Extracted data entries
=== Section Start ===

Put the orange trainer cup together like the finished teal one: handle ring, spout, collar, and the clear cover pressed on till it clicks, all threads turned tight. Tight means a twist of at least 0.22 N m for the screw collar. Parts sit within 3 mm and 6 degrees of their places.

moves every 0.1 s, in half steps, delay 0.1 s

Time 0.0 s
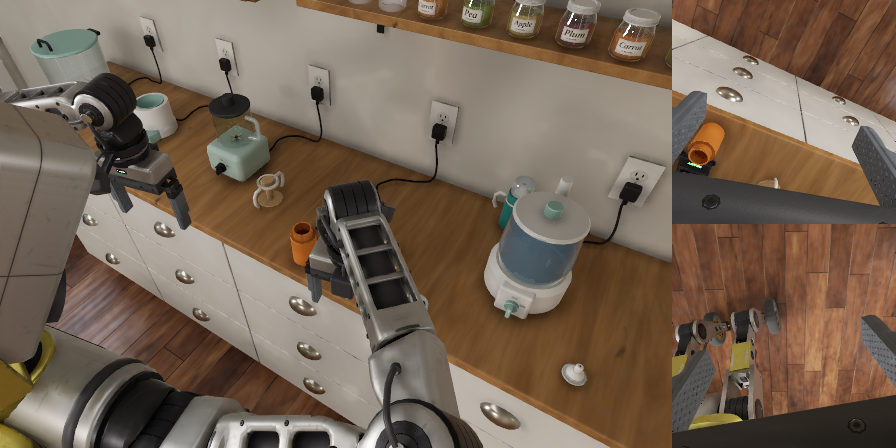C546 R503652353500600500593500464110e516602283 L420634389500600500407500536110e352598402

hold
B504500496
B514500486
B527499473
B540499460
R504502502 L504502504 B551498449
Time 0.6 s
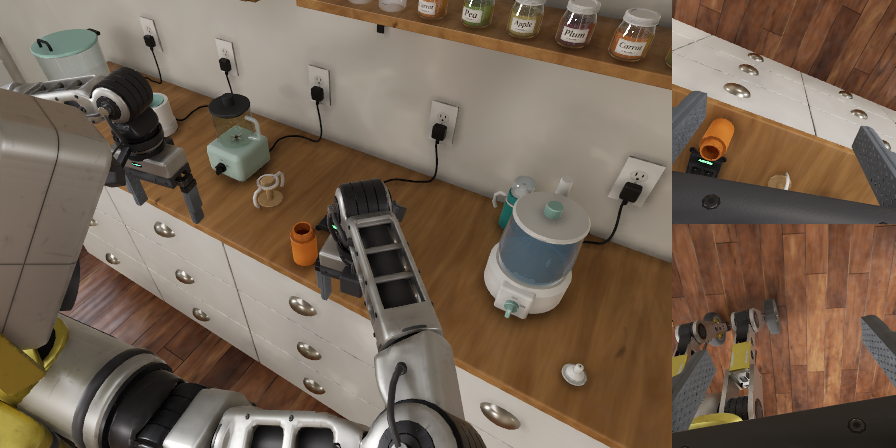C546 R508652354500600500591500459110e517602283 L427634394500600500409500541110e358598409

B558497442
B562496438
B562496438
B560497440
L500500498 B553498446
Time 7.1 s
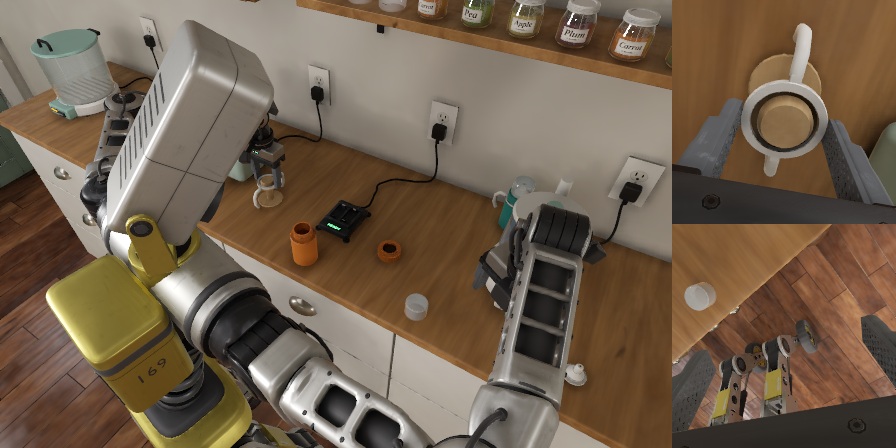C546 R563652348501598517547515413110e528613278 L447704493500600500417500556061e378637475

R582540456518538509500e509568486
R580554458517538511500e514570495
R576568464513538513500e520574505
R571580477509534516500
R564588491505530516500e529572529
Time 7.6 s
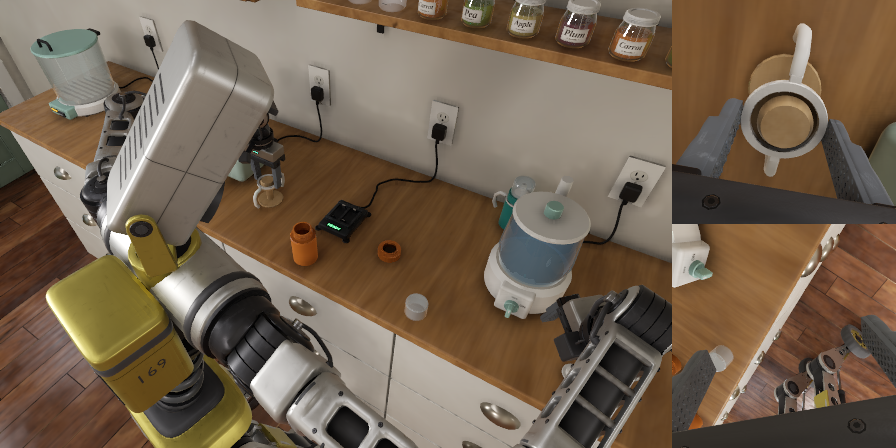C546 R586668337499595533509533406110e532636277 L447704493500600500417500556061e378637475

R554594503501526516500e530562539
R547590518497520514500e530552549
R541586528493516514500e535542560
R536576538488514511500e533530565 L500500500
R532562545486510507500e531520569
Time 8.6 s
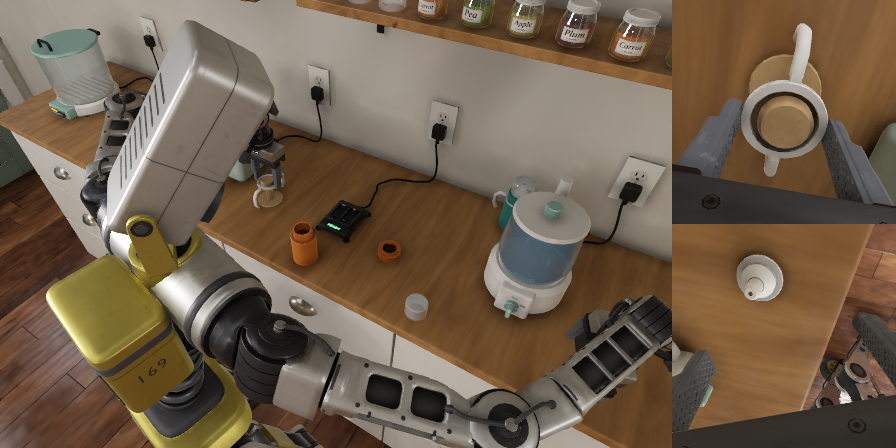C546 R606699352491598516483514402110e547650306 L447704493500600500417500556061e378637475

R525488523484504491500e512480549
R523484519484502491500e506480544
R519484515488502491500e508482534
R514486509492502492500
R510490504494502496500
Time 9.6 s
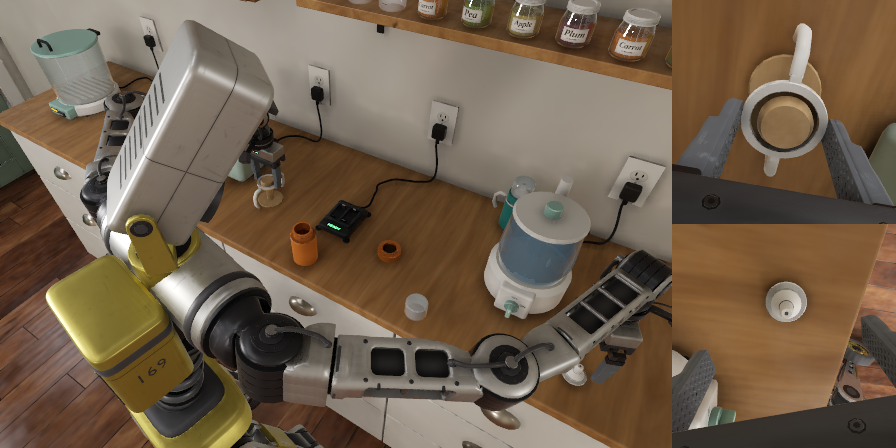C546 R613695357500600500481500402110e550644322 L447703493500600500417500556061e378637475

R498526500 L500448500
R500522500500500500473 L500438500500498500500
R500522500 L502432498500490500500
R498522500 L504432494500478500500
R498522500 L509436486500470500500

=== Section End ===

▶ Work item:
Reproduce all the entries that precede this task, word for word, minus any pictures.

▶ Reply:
Put the orange trainer cup together like the finished teal one: handle ring, spout, collar, and the clear cover pressed on till it clicks, all threads turned tight. Tight means a twist of at least 0.22 N m for the screw collar. Parts sit within 3 mm and 6 degrees of their places.

moves every 0.1 s, in half steps, delay 0.1 s

Time 0.0 s
C546 R503652353500600500593500464110e516602283 L420634389500600500407500536110e352598402

hold
B504500496
B514500486
B527499473
B540499460
R504502502 L504502504 B551498449
Time 0.6 s
C546 R508652354500600500591500459110e517602283 L427634394500600500409500541110e358598409

B558497442
B562496438
B562496438
B560497440
L500500498 B553498446
Time 7.1 s
C546 R563652348501598517547515413110e528613278 L447704493500600500417500556061e378637475

R582540456518538509500e509568486
R580554458517538511500e514570495
R576568464513538513500e520574505
R571580477509534516500
R564588491505530516500e529572529
Time 7.6 s
C546 R586668337499595533509533406110e532636277 L447704493500600500417500556061e378637475

R554594503501526516500e530562539
R547590518497520514500e530552549
R541586528493516514500e535542560
R536576538488514511500e533530565 L500500500
R532562545486510507500e531520569
Time 8.6 s
C546 R606699352491598516483514402110e547650306 L447704493500600500417500556061e378637475

R525488523484504491500e512480549
R523484519484502491500e506480544
R519484515488502491500e508482534
R514486509492502492500
R510490504494502496500
Time 9.6 s
C546 R613695357500600500481500402110e550644322 L447703493500600500417500556061e378637475

R498526500 L500448500
R500522500500500500473 L500438500500498500500
R500522500 L502432498500490500500
R498522500 L504432494500478500500
R498522500 L509436486500470500500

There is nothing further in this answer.